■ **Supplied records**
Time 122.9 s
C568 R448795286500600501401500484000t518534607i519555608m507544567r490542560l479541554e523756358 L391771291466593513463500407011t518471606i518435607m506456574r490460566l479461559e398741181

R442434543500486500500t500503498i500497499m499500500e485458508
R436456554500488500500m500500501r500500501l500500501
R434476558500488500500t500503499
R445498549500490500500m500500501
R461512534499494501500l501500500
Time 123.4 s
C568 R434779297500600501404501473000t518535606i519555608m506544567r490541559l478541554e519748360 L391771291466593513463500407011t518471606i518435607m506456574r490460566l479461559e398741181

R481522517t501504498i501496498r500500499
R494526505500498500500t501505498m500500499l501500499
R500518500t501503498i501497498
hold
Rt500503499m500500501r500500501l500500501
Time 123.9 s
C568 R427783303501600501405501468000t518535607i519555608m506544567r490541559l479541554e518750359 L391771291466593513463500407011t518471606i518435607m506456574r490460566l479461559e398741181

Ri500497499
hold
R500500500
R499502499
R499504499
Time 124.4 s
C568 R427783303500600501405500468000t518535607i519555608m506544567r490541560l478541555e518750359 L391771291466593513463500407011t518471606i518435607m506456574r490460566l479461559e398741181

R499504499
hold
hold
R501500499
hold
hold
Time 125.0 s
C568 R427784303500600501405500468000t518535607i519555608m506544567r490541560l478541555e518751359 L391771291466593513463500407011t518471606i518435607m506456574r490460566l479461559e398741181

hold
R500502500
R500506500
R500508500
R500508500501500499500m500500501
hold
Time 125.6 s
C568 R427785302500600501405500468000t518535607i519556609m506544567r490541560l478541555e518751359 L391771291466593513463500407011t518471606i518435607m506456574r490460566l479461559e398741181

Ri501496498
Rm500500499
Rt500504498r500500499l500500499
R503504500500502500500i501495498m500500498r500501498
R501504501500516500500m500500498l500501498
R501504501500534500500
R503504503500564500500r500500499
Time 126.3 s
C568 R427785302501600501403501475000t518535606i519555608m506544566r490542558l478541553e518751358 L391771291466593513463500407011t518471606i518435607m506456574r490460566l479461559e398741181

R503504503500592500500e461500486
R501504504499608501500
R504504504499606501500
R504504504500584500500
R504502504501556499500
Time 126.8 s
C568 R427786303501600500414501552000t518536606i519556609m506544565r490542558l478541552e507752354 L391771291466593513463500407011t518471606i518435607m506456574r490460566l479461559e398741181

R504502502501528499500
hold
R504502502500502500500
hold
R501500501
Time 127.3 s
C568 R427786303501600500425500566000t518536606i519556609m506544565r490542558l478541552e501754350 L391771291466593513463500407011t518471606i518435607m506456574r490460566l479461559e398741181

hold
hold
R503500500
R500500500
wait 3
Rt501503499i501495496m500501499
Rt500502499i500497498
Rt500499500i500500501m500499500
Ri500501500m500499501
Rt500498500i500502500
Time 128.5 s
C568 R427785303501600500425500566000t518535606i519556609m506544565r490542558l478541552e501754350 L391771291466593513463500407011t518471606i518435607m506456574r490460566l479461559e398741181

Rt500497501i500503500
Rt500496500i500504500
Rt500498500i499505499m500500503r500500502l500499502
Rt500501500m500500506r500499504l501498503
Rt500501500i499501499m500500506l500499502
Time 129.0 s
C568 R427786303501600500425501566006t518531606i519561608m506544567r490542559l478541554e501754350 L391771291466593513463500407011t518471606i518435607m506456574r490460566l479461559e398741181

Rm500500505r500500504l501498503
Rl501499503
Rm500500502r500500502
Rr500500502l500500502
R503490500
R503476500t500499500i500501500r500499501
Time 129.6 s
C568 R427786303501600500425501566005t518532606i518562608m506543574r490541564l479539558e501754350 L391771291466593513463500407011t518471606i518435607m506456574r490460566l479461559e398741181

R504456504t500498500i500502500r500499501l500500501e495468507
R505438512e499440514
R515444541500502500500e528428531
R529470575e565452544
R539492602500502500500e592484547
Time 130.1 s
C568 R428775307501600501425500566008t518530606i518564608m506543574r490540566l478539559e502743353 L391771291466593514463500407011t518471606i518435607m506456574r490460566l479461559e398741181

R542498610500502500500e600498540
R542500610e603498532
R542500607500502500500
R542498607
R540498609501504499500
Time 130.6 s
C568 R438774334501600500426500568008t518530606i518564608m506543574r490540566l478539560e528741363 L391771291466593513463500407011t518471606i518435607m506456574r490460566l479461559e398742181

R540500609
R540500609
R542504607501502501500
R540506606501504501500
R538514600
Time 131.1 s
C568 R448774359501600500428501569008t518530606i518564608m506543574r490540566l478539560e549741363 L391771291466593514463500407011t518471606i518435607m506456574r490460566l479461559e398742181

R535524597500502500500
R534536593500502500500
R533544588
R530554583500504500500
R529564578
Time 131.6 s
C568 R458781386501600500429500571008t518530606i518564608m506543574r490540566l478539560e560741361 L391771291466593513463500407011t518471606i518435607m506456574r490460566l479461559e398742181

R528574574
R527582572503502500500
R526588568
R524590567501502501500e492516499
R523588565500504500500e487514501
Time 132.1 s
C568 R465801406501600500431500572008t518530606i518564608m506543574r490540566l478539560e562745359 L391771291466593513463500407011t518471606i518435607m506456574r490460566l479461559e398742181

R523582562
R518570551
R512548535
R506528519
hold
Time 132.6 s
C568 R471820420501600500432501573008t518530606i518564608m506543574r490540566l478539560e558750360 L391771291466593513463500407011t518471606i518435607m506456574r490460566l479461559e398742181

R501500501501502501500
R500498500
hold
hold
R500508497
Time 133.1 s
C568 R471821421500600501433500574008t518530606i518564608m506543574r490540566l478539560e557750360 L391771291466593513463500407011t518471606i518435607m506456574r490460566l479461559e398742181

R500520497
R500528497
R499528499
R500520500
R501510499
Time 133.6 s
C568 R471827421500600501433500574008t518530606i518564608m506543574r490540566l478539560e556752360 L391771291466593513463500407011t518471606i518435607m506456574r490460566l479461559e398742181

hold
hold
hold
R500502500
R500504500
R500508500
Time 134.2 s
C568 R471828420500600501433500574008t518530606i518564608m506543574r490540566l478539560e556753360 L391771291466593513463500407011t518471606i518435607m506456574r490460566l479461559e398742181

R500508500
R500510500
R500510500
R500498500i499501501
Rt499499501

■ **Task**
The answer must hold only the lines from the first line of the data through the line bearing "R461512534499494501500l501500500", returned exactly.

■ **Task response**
Time 122.9 s
C568 R448795286500600501401500484000t518534607i519555608m507544567r490542560l479541554e523756358 L391771291466593513463500407011t518471606i518435607m506456574r490460566l479461559e398741181

R442434543500486500500t500503498i500497499m499500500e485458508
R436456554500488500500m500500501r500500501l500500501
R434476558500488500500t500503499
R445498549500490500500m500500501
R461512534499494501500l501500500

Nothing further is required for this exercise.